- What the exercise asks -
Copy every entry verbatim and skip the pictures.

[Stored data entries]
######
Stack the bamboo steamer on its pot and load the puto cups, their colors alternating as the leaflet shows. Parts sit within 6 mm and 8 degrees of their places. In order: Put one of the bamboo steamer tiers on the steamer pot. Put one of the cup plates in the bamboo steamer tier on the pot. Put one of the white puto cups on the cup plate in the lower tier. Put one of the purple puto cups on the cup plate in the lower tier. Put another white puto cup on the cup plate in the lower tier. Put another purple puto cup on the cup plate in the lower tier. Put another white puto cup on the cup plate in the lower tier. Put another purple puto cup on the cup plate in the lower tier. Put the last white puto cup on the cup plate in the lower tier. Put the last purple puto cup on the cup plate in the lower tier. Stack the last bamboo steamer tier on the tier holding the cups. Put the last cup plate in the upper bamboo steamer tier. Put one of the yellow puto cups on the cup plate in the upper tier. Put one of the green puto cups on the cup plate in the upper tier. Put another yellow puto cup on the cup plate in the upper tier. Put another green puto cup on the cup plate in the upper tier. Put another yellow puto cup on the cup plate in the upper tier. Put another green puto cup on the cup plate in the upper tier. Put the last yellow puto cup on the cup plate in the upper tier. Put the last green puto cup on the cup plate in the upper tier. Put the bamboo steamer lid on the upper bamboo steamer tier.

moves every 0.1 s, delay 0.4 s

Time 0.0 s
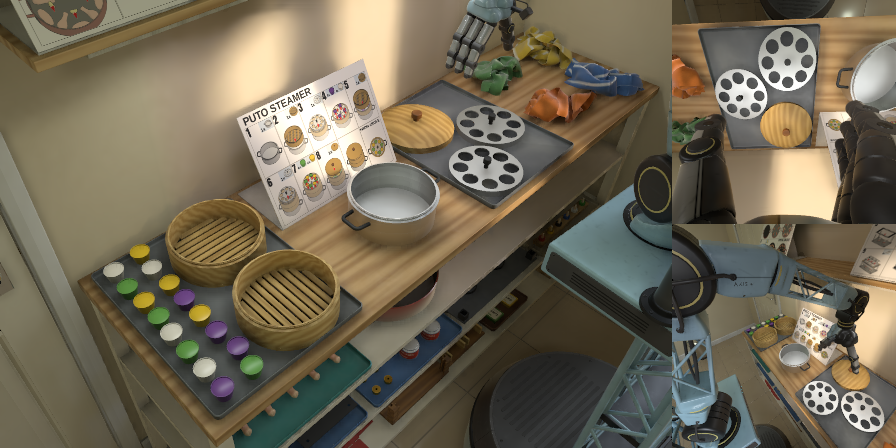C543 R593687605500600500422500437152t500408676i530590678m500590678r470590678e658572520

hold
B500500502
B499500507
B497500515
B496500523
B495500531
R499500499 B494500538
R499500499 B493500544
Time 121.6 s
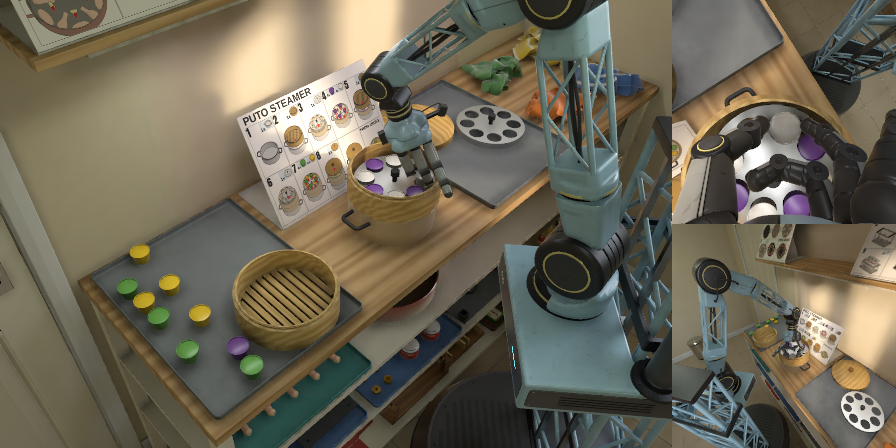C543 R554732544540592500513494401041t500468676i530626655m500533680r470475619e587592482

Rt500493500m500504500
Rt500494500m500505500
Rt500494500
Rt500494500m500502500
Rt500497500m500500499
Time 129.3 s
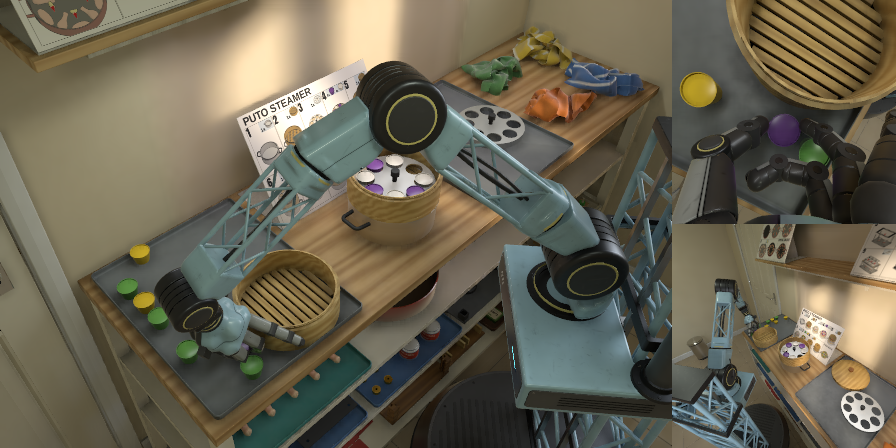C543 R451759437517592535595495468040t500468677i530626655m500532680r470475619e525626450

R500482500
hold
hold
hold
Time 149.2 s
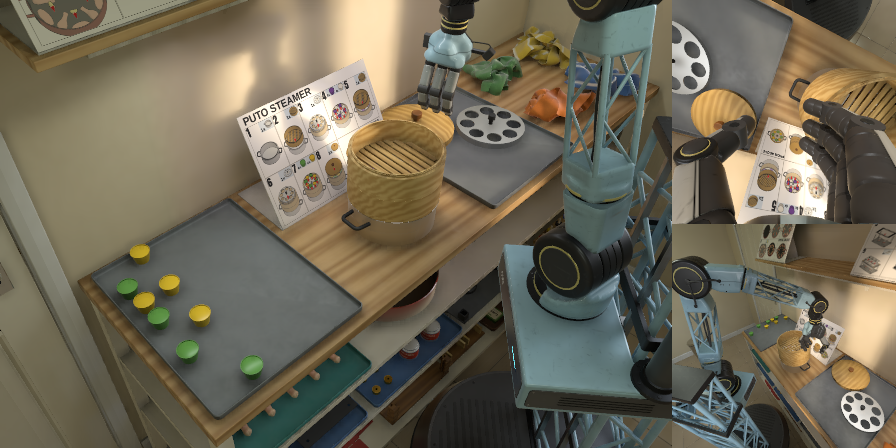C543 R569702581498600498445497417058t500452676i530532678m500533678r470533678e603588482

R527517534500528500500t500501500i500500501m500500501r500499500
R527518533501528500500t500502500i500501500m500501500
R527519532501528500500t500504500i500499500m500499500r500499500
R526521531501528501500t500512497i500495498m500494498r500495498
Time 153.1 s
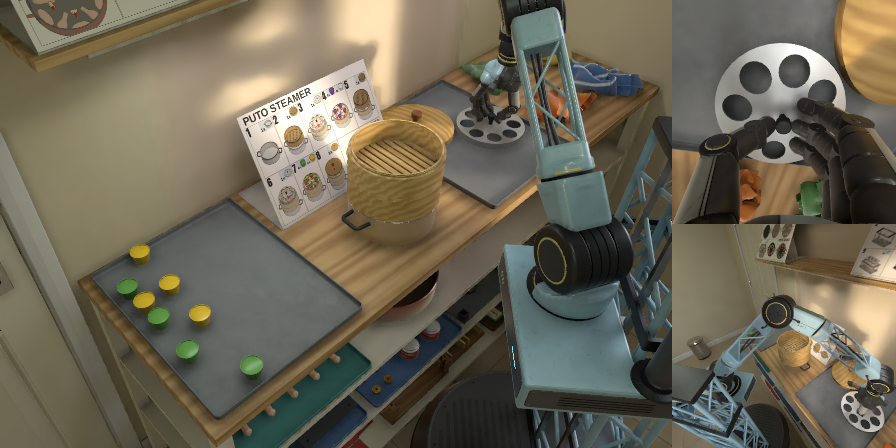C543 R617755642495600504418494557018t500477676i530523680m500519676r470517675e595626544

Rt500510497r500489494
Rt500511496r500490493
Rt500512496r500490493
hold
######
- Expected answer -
Stack the bamboo steamer on its pot and load the puto cups, their colors alternating as the leaflet shows. Parts sit within 6 mm and 8 degrees of their places. In order: Put one of the bamboo steamer tiers on the steamer pot. Put one of the cup plates in the bamboo steamer tier on the pot. Put one of the white puto cups on the cup plate in the lower tier. Put one of the purple puto cups on the cup plate in the lower tier. Put another white puto cup on the cup plate in the lower tier. Put another purple puto cup on the cup plate in the lower tier. Put another white puto cup on the cup plate in the lower tier. Put another purple puto cup on the cup plate in the lower tier. Put the last white puto cup on the cup plate in the lower tier. Put the last purple puto cup on the cup plate in the lower tier. Stack the last bamboo steamer tier on the tier holding the cups. Put the last cup plate in the upper bamboo steamer tier. Put one of the yellow puto cups on the cup plate in the upper tier. Put one of the green puto cups on the cup plate in the upper tier. Put another yellow puto cup on the cup plate in the upper tier. Put another green puto cup on the cup plate in the upper tier. Put another yellow puto cup on the cup plate in the upper tier. Put another green puto cup on the cup plate in the upper tier. Put the last yellow puto cup on the cup plate in the upper tier. Put the last green puto cup on the cup plate in the upper tier. Put the bamboo steamer lid on the upper bamboo steamer tier.

moves every 0.1 s, delay 0.4 s

Time 0.0 s
C543 R593687605500600500422500437152t500408676i530590678m500590678r470590678e658572520

hold
B500500502
B499500507
B497500515
B496500523
B495500531
R499500499 B494500538
R499500499 B493500544
Time 121.6 s
C543 R554732544540592500513494401041t500468676i530626655m500533680r470475619e587592482

Rt500493500m500504500
Rt500494500m500505500
Rt500494500
Rt500494500m500502500
Rt500497500m500500499
Time 129.3 s
C543 R451759437517592535595495468040t500468677i530626655m500532680r470475619e525626450

R500482500
hold
hold
hold
Time 149.2 s
C543 R569702581498600498445497417058t500452676i530532678m500533678r470533678e603588482

R527517534500528500500t500501500i500500501m500500501r500499500
R527518533501528500500t500502500i500501500m500501500
R527519532501528500500t500504500i500499500m500499500r500499500
R526521531501528501500t500512497i500495498m500494498r500495498
Time 153.1 s
C543 R617755642495600504418494557018t500477676i530523680m500519676r470517675e595626544

Rt500510497r500489494
Rt500511496r500490493
Rt500512496r500490493
hold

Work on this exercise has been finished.